In this case, it would have taken all of five seconds to learn that joy, laughter, singing and celebration are not only appropriate but expected in South Africa.
In fact, today's Mail & Guardian criticizes the service for not being merry enough:
Whether the many foreign dignitaries had a sense that the crowd, as representing the people of South Africa, respected Mandela, is not clear. Many were left confused as their speeches had to compete with the sound of boisterous singing. …
The singing, of course, is simply how South Africans celebrate a life well lived – especially when stuck in a stadium for too many hours, in the cold rain, and especially when subjected to stadium-quality sound that made nonsense of most speeches, even those not boring to begin with. …

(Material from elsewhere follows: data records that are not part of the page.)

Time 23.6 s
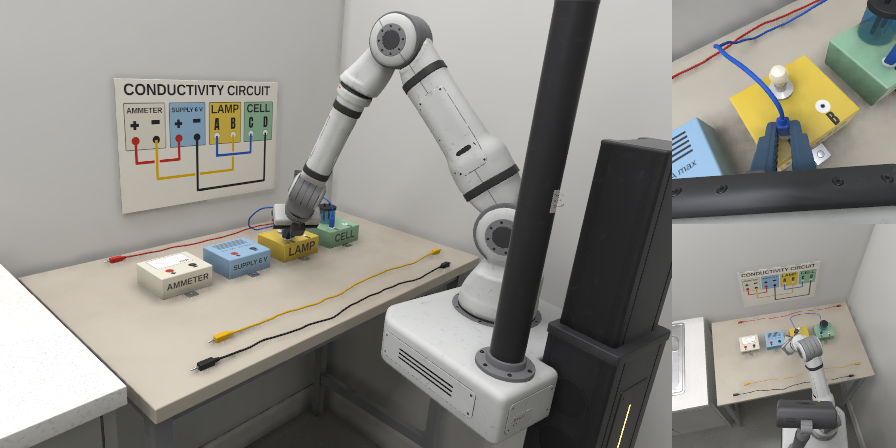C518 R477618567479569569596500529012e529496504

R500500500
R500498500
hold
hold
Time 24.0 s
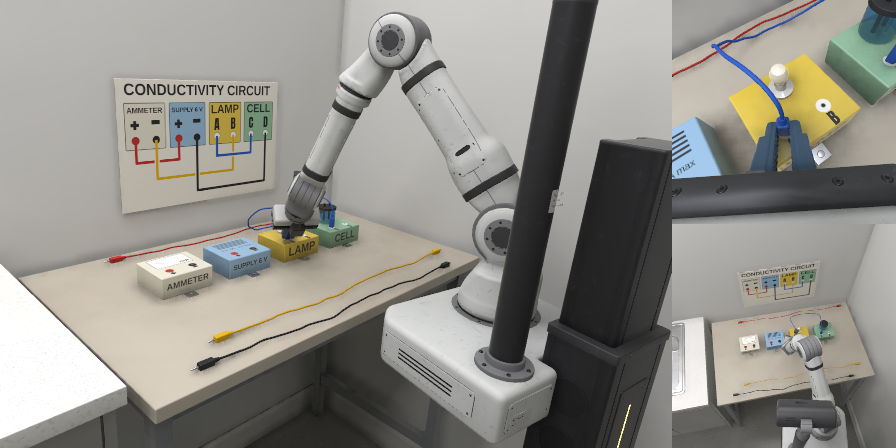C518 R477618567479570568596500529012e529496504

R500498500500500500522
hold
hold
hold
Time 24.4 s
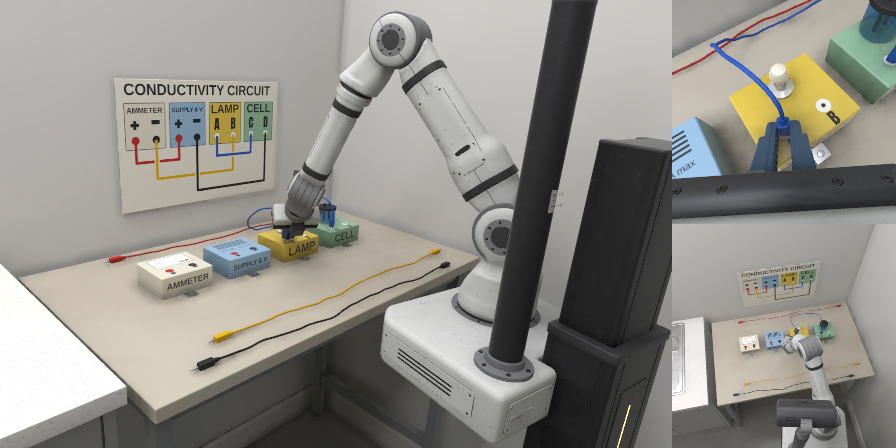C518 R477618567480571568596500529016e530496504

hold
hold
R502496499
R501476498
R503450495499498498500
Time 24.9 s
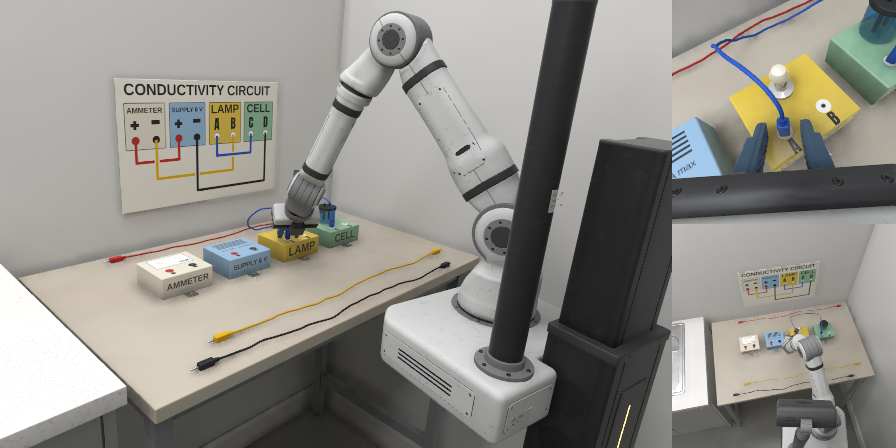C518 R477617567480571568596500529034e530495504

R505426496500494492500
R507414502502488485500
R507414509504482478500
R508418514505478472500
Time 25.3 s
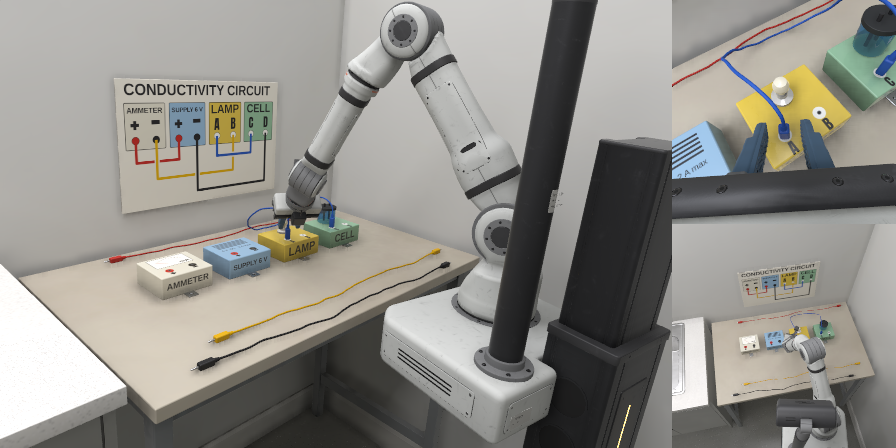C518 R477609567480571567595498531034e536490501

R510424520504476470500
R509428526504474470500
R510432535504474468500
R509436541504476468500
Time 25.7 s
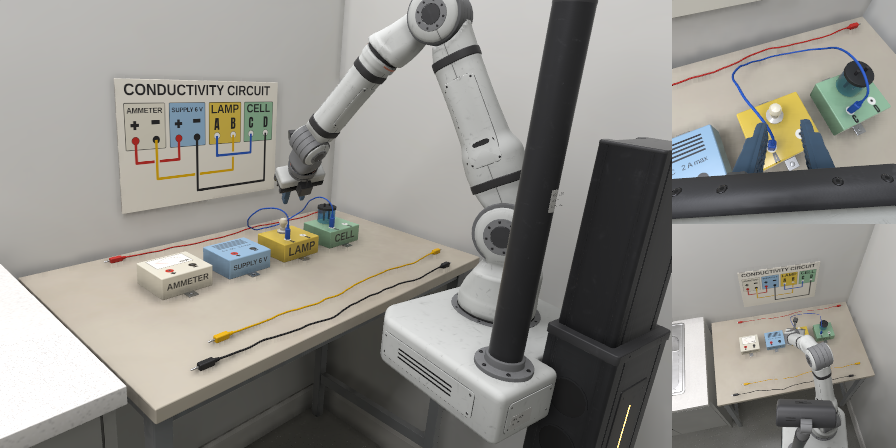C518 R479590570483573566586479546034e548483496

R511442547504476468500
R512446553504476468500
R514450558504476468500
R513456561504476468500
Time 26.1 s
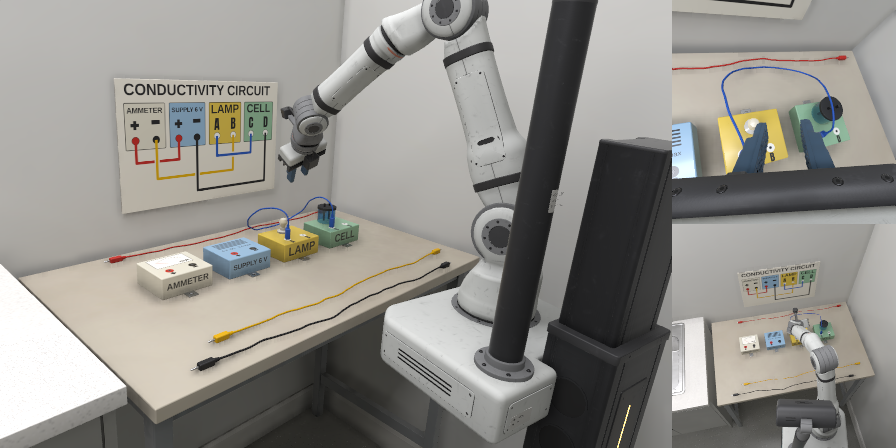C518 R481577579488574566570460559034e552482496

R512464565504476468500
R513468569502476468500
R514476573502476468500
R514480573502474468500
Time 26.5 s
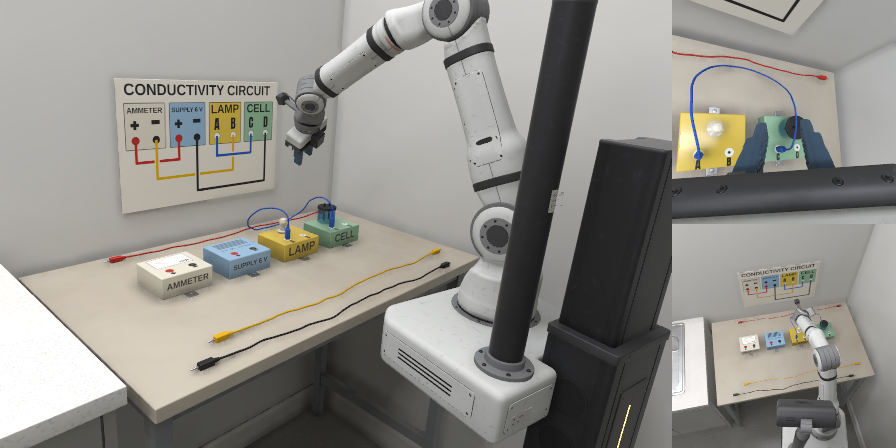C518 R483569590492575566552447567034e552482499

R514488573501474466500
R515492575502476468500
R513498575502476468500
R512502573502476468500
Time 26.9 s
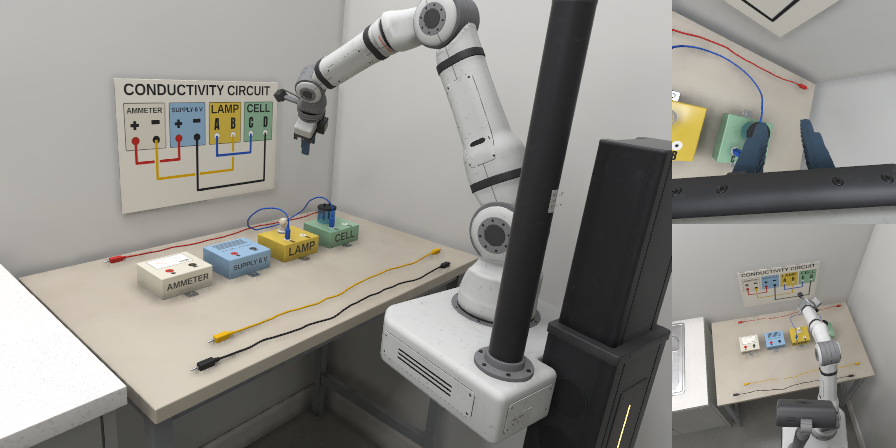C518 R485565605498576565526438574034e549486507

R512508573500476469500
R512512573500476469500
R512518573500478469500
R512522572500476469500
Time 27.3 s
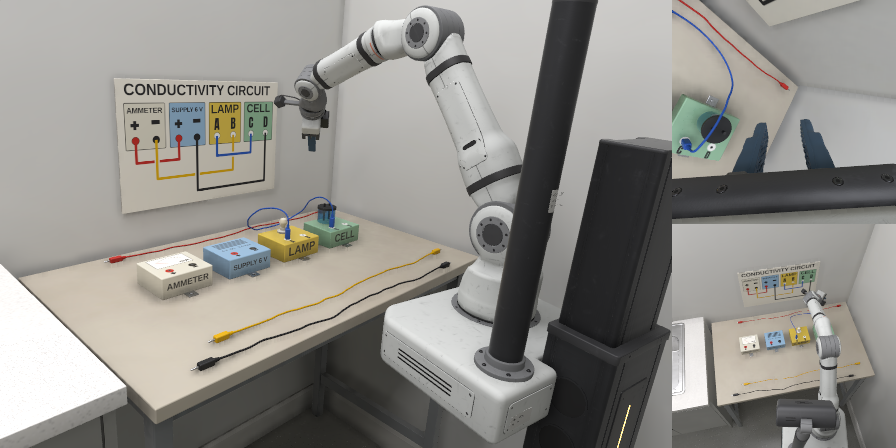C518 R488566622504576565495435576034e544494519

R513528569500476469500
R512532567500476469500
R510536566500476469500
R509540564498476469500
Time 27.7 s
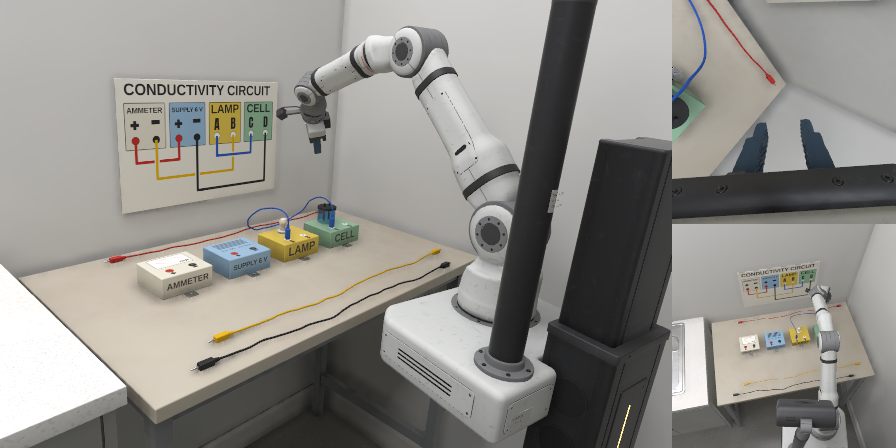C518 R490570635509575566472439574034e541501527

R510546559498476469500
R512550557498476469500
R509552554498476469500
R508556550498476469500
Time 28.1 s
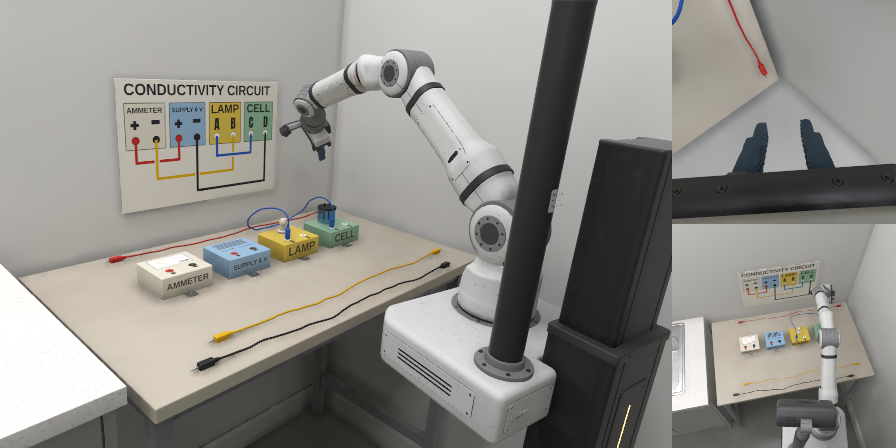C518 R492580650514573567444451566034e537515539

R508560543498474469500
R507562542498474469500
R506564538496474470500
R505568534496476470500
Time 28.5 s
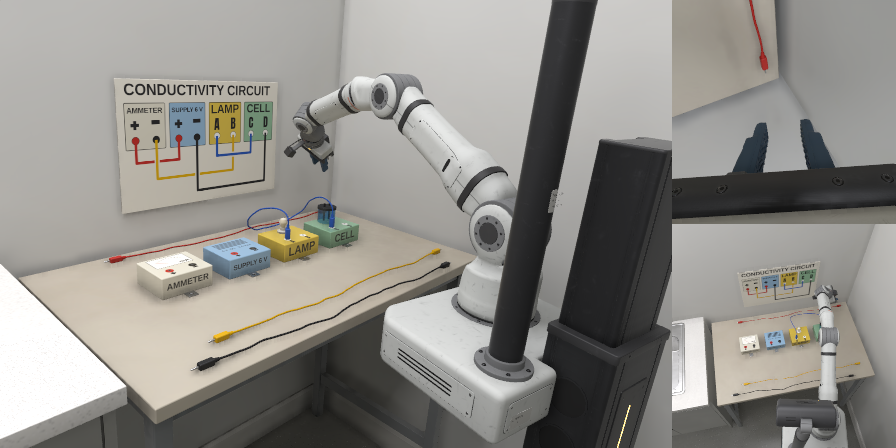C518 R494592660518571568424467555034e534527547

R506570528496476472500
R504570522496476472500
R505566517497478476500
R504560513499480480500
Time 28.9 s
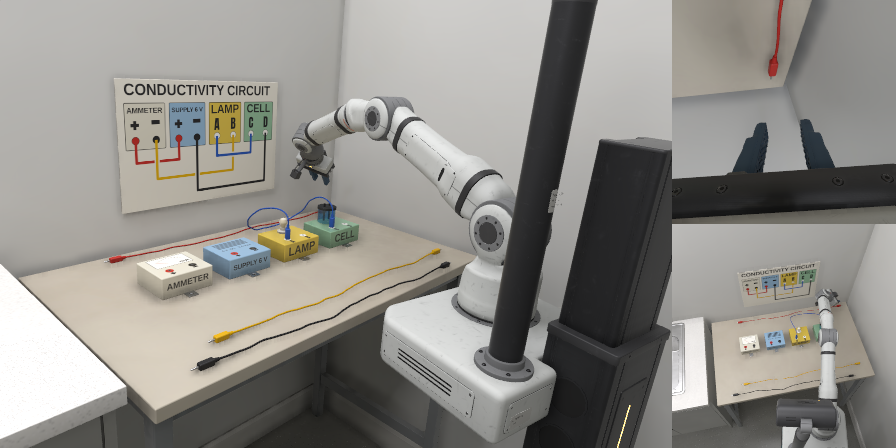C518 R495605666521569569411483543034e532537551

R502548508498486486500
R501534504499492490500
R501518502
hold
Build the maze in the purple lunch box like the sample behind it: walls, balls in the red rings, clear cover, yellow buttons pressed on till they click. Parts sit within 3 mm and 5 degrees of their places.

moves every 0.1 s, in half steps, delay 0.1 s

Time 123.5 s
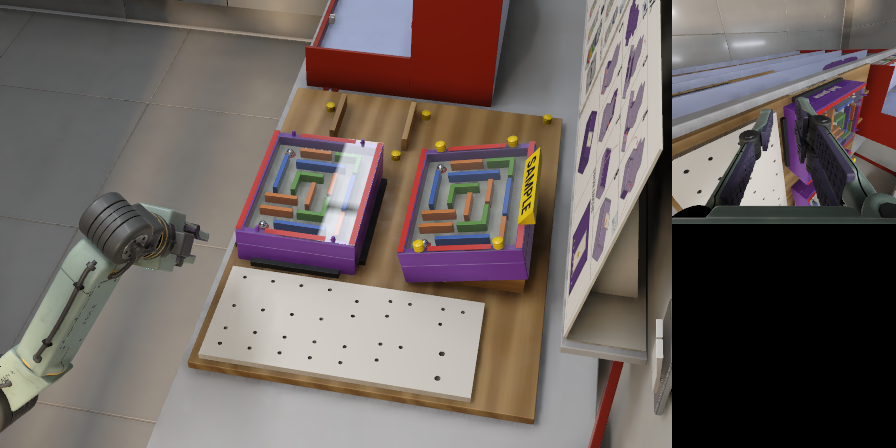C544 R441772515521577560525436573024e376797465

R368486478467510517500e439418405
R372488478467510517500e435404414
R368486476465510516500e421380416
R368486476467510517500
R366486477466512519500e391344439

(T)he sentiment of the day was not expressed in the eloquent words from many worthies, or the number of people who kept their seats for more than eight hours to provide a respectable backdrop. It was seen in the first chorus of Shosholoza on a train platform at 5.15am, and in the cries of "Viva Madiba, viva!" as people drifted from the stadium later in the afternoon.
Of course, those who want to hate Obama are delighted to find another empty vessel in which to dump their bile. But it requires arrogance.
You would think that having someone say, "That's how they do it in South Africa, and good manners include fitting in with the mood and spirit of your host's gathering" would inspire some backing off on assumptions, but one angry Obama-hater responded that this is all well and good for the South Africans, but Obama is not South African and should have behaved differently.
Oh, right, I forgot: He's not from South Africa. You've been telling us: He was born in Kenya.
As for the handshake with Raul Castro, this is a bonus Benghazi fantasy for the haters, who seem to think that, while celebrating at a celebration is rude, refusing to be polite to your host's other guests is the essence of good etiquette.
It also, of course, requires them to forget the 1972 handshake that made it possible for us to ship all our jobs overseas in order to enrich what is now the sole major Communist nation in the world, as well as to ignore Don Rumsfeld's handshake with that man whom we don't admit we ever knew in the first place.
Or, I dunno, maybe they just figure, if they're gonna lose the Latino vote, they might as well lose it all, because I know there are plenty of Cuban-Americans who would like to see more normalization take place.
Anyway, it could have been worse. At least he didn't say, "I looked the man in the eye. I found him to be very straight forward and trustworthy and we had a very good dialogue. I was able to get a sense of his soul."